Reading Between the Lines: Towards Reliable Black-box LLM Fingerprinting via Zeroth-order Gradient Estimation
Shuo Shao, Yiming Li, Hongwei Yao, Yifei Chen, Yuchen Yang, Zhan Qin
TL;DR
This work formalizes that input gradients contain more information about LLM parameters than outputs, via Fisher Information Theory, and leverages this insight to build ZeroPrint, a black-box fingerprinting method that estimates Jacobians using zeroth-order gradient estimation on semantically perturbed text. By constructing a robust query set and applying ridge regression on input-output embeddings, ZeroPrint derives a distinctive model fingerprint that enables effective copyright auditing without model access. Empirical results on LeaFBench demonstrate state-of-the-art performance and resilience to adaptive attacks, with practical runtime margins suitable for real-world use.
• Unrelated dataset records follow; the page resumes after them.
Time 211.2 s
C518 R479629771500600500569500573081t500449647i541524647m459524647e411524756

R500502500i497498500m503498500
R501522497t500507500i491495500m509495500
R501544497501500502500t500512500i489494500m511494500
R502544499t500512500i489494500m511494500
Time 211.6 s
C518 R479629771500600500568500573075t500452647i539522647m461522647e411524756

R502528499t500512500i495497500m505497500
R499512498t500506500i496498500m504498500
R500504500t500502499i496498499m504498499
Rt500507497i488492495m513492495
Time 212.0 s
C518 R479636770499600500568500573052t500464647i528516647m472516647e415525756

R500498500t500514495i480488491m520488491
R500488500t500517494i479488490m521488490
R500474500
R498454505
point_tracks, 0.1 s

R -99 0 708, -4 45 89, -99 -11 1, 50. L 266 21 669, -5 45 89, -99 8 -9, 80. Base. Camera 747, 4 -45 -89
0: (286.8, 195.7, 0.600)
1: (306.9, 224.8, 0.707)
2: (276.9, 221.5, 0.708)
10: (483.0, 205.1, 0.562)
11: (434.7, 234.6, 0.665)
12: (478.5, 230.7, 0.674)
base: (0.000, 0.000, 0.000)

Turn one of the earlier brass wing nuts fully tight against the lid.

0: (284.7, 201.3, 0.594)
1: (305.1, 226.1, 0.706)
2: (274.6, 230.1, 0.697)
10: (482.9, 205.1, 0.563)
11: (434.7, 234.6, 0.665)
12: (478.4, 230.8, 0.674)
The approach offers a principled, scalable path toward reliable LLM provenance verification in scenarios where only API-level access is available.
Abstract
The substantial investment required to develop Large Language Models (LLMs) makes them valuable intellectual property, raising significant concerns about copyright protection. LLM fingerprinting has emerged as a key technique to address this, which aims to verify a model's origin by extracting an intrinsic, unique signature (a "fingerprint") and comparing it to that of a source model to identify illicit copies. However, existing black-box fingerprinting methods often fail to generate distinctive LLM fingerprints. This ineffectiveness arises because black-box methods typically rely on model outputs, which lose critical information about the model's unique parameters due to the usage of non-linear functions. To address this, we first leverage Fisher Information Theory to formally demonstrate that the gradient of the model's input is a more informative feature for fingerprinting than the output. Based on this insight, we propose ZeroPrint, a novel method that approximates these information-rich gradients in a black-box setting using zeroth-order estimation. ZeroPrint overcomes the challenge of applying this to discrete text by simulating input perturbations via semantic-preserving word substitutions. This operation allows ZeroPrint to estimate the model's Jacobian matrix as a unique fingerprint. Experiments on the standard benchmark show ZeroPrint achieves a state-of-the-art effectiveness and robustness, significantly outperforming existing black-box methods.